Война разворачивалась в полдень, утром и вечером военные действия прекращались — слишком много в эти часы было взрослых (и в квартирах, и на улицах). Но в жаркие часы битва пылала. Достаточно было кому-нибудь завопить: «На войну! На войну!», как все мы самозабвенно бросались на штурм ненавистных двадцатых ворот. Летели камни, мелькали кулаки, временами жалобно звенели, разбиваясь в дробь, бутылки. Двадцатые скоро очищали поле сражения — булыжную мостовую — и укрывались во дворе. Иногда и вражеские ворота торопливо захлопывались — это была высшая победа, она знаменовала конец боевых действий и переход к миру.

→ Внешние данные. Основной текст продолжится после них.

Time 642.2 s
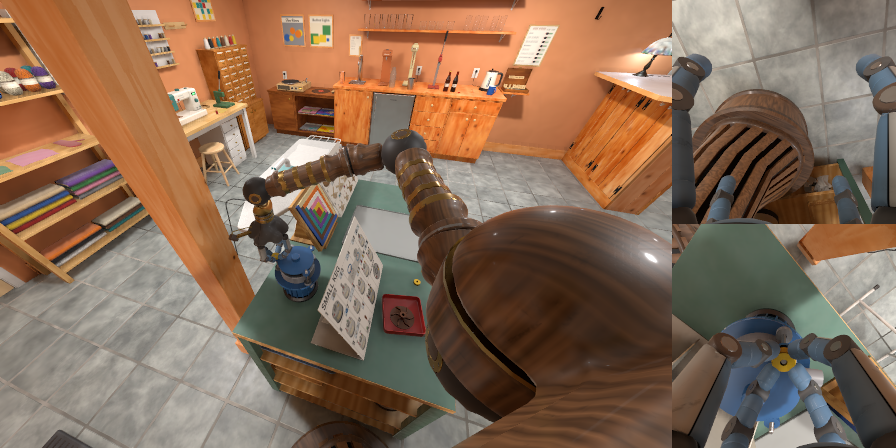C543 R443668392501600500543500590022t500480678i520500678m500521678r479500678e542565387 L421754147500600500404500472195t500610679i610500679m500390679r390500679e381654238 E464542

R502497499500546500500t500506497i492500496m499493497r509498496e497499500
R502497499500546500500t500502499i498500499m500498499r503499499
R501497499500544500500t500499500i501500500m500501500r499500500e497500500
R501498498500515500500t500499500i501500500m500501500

Но что интересно: эти драки не были просто игрой. Они не только оставляли царапины и умножали синяки, но и порождали ненависть. Я ровно десять лет прожил в доме № 11 по Мясоедовской, дружил со многими мальчишками нашей, нечетной, стороны. Но не помню ни одного случая, чтобы в играх моих участвовал хоть кто-нибудь из стороны противоположной. Вражда была игровая — но она не просто существовала, не просто умножалась. Ее лелеяли, ее ревниво охраняли, ее любили.
Да, пока это была игра. Но она порождала потребность всегда иметь противника и, если реального врага нет, придумывать его — себе на доблесть, ему на горе. Девять десятых борьбы, виденной мной в жизни, были сражением с выдуманными врагами (особенно это касается битв, объявленных не простыми, а «принципиальными»). Сама эта формула — «принципиальная» борьба — приобретала мистический оттенок, в ней угадывалась нераскрываемая тайна, она исключала любую возможность допытываться причин раздора, она понуждала к вере, а не к разуму. История свидетельствует: именно там, где верят во вражду, вражда становится самой свирепой. Сошлюсь на религиозные войны, чтобы не будоражить более близкие дела.
Дотошный критицизм, иронические сомнения, душевный скепсис еще никогда не порождали войны. Война создается верой. Я говорю о больших войнах, а не о мелких пограничных, династических и грабительских стычках.
2
Научился читать я на четвертом году жизни.
Удивительного — и даже сколько-нибудь выдающегося — в этом нет. В современной интеллигентной семье, где книги — жизненная потребность, а не развлечение, трехлетние грамотеи давно не редкость. Мой сын Женя в два года читал на улицах такие надписи, как «столовая», «магазин», а в три отстукивал на машинке «папа», «мама», «Женя» и отчетливо разбирал любой крупный шрифт. Правда, я рос не в интеллигентной, а в рабочей семье, бабка моя была неграмотная, а с ней я проводил большую часть дня, но зато книг у нас было много (из киоска и для киоска) — что было делать с книгами, как не пытаться прочитать?
И все-таки удивительность в моем раннем чтении наличествовала. Удивительным было то, что научил меня Витя, мой брат (и мама ему не помогала). Он был старше меня почти на два года. Если трехлетние чтецы и не редки, то пятилетний учитель, конечно, необычен.
Он был, не сомневаюсь, выдающимся человеком, мой брат Витя. Все, что он делал и говорил, после его смерти стало легендой среди родных и знакомых — и оно заслуживало того. Он отличался от всех нас — и внешне, и по характеру.